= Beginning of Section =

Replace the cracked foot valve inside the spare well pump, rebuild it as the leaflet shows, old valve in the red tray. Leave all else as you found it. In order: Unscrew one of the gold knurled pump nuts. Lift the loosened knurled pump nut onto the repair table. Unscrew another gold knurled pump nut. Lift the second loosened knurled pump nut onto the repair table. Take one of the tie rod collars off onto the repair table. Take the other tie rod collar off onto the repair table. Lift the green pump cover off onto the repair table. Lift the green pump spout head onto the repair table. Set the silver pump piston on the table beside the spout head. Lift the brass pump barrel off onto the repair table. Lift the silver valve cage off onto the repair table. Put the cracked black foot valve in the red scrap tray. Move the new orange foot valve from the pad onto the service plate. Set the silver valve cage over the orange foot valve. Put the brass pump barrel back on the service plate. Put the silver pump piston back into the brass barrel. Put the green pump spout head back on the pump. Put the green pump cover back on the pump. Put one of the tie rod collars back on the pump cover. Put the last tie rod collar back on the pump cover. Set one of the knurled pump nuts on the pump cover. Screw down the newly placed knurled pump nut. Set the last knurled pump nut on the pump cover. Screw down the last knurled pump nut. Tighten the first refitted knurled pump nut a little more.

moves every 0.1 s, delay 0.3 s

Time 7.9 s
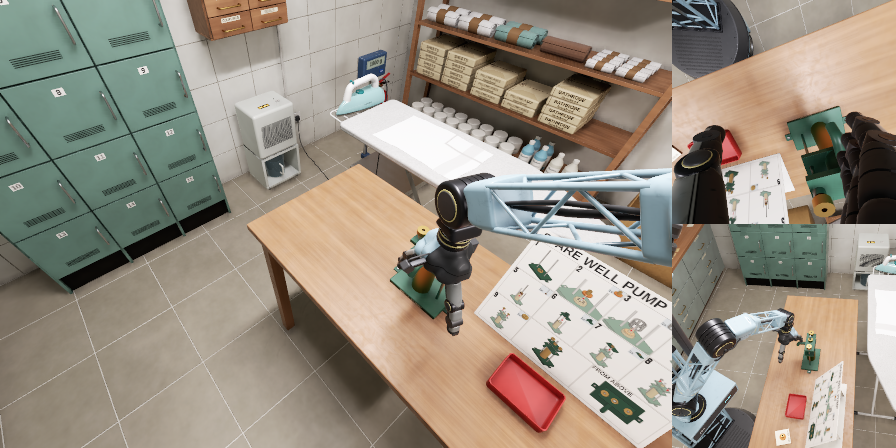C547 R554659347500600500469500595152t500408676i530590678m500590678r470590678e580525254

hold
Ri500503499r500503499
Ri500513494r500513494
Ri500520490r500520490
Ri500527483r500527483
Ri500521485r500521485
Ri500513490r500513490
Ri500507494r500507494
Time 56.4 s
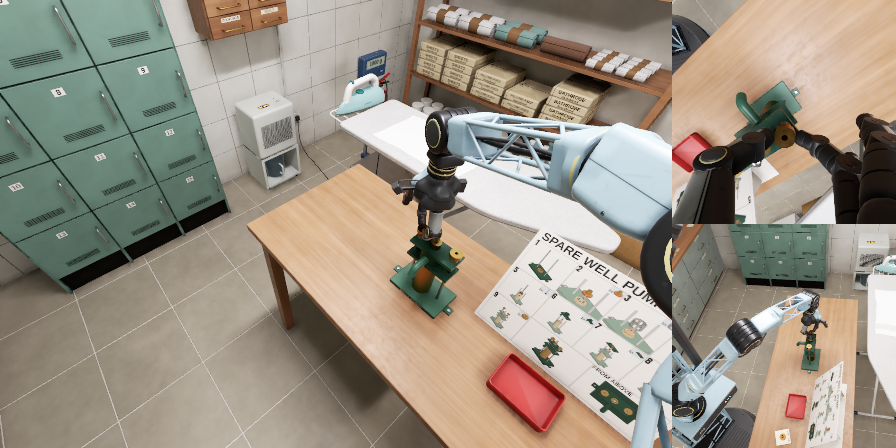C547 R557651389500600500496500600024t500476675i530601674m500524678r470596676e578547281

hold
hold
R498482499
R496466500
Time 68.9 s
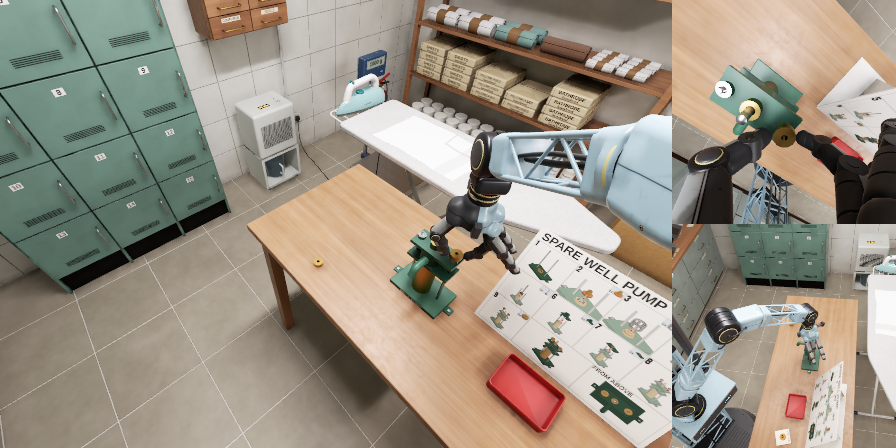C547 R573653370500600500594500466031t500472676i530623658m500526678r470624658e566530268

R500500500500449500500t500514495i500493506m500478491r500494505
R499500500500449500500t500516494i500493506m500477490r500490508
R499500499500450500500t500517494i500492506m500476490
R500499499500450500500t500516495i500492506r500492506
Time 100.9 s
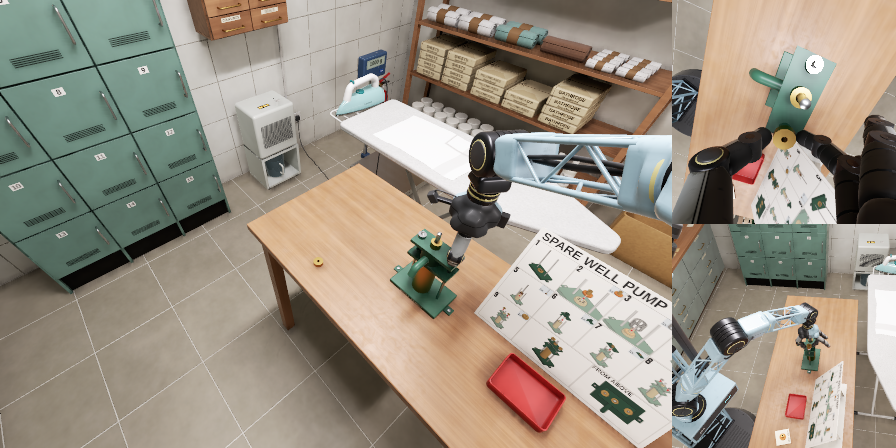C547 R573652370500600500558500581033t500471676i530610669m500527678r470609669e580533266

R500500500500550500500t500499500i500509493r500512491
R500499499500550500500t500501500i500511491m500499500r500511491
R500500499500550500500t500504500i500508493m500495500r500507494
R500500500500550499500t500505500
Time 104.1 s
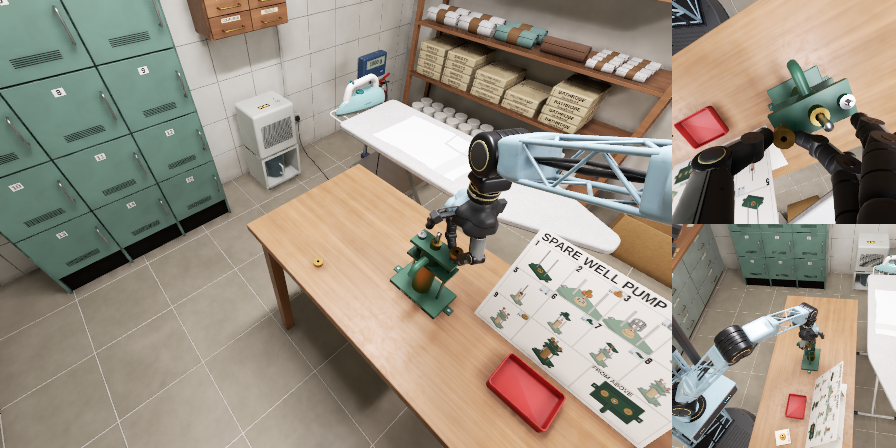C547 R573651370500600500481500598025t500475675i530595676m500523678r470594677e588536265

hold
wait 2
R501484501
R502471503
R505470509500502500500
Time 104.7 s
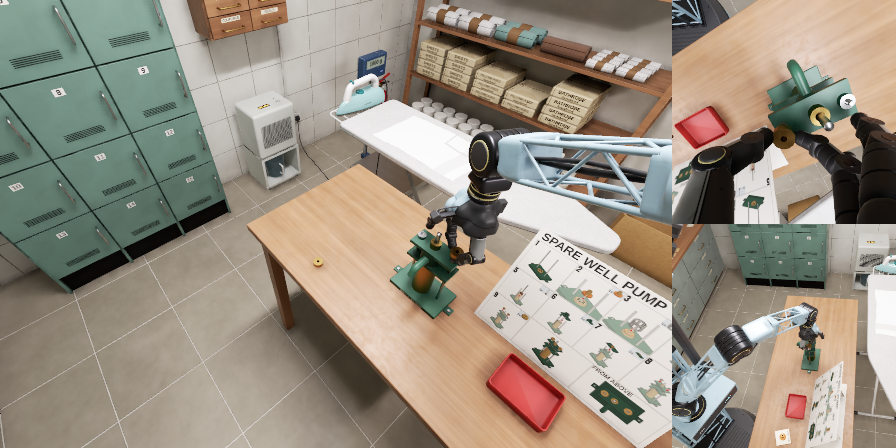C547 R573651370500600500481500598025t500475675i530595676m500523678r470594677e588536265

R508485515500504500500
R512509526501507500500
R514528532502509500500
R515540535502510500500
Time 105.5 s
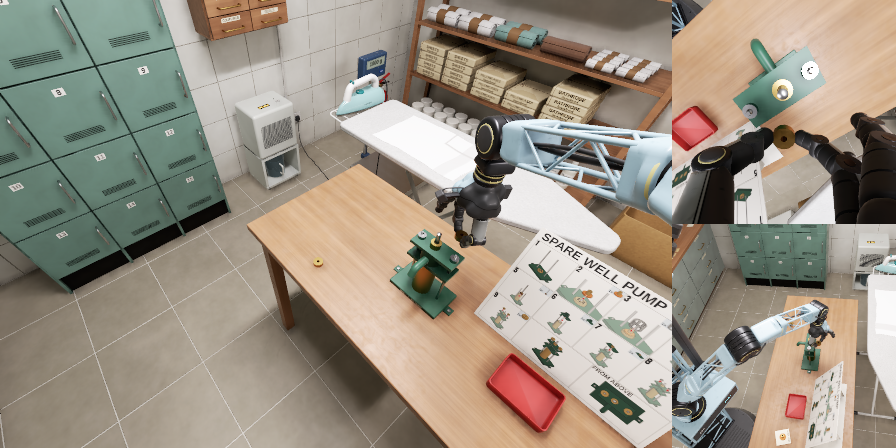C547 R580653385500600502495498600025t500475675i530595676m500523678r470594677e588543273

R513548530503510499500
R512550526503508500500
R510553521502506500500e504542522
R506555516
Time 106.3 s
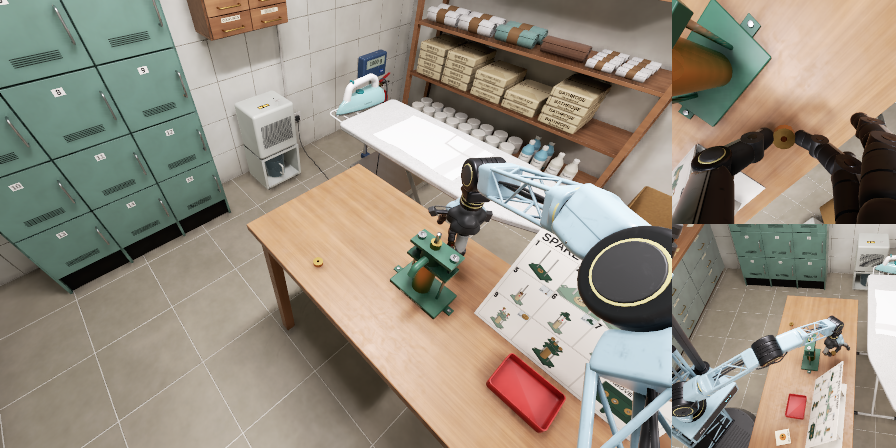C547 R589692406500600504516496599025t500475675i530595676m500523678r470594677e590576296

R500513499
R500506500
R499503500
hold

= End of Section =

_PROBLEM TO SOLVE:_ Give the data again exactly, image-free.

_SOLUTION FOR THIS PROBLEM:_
Replace the cracked foot valve inside the spare well pump, rebuild it as the leaflet shows, old valve in the red tray. Leave all else as you found it. In order: Unscrew one of the gold knurled pump nuts. Lift the loosened knurled pump nut onto the repair table. Unscrew another gold knurled pump nut. Lift the second loosened knurled pump nut onto the repair table. Take one of the tie rod collars off onto the repair table. Take the other tie rod collar off onto the repair table. Lift the green pump cover off onto the repair table. Lift the green pump spout head onto the repair table. Set the silver pump piston on the table beside the spout head. Lift the brass pump barrel off onto the repair table. Lift the silver valve cage off onto the repair table. Put the cracked black foot valve in the red scrap tray. Move the new orange foot valve from the pad onto the service plate. Set the silver valve cage over the orange foot valve. Put the brass pump barrel back on the service plate. Put the silver pump piston back into the brass barrel. Put the green pump spout head back on the pump. Put the green pump cover back on the pump. Put one of the tie rod collars back on the pump cover. Put the last tie rod collar back on the pump cover. Set one of the knurled pump nuts on the pump cover. Screw down the newly placed knurled pump nut. Set the last knurled pump nut on the pump cover. Screw down the last knurled pump nut. Tighten the first refitted knurled pump nut a little more.

moves every 0.1 s, delay 0.3 s

Time 7.9 s
C547 R554659347500600500469500595152t500408676i530590678m500590678r470590678e580525254

hold
Ri500503499r500503499
Ri500513494r500513494
Ri500520490r500520490
Ri500527483r500527483
Ri500521485r500521485
Ri500513490r500513490
Ri500507494r500507494
Time 56.4 s
C547 R557651389500600500496500600024t500476675i530601674m500524678r470596676e578547281

hold
hold
R498482499
R496466500
Time 68.9 s
C547 R573653370500600500594500466031t500472676i530623658m500526678r470624658e566530268

R500500500500449500500t500514495i500493506m500478491r500494505
R499500500500449500500t500516494i500493506m500477490r500490508
R499500499500450500500t500517494i500492506m500476490
R500499499500450500500t500516495i500492506r500492506
Time 100.9 s
C547 R573652370500600500558500581033t500471676i530610669m500527678r470609669e580533266

R500500500500550500500t500499500i500509493r500512491
R500499499500550500500t500501500i500511491m500499500r500511491
R500500499500550500500t500504500i500508493m500495500r500507494
R500500500500550499500t500505500
Time 104.1 s
C547 R573651370500600500481500598025t500475675i530595676m500523678r470594677e588536265

hold
wait 2
R501484501
R502471503
R505470509500502500500
Time 104.7 s
C547 R573651370500600500481500598025t500475675i530595676m500523678r470594677e588536265

R508485515500504500500
R512509526501507500500
R514528532502509500500
R515540535502510500500
Time 105.5 s
C547 R580653385500600502495498600025t500475675i530595676m500523678r470594677e588543273

R513548530503510499500
R512550526503508500500
R510553521502506500500e504542522
R506555516
Time 106.3 s
C547 R589692406500600504516496599025t500475675i530595676m500523678r470594677e590576296

R500513499
R500506500
R499503500
hold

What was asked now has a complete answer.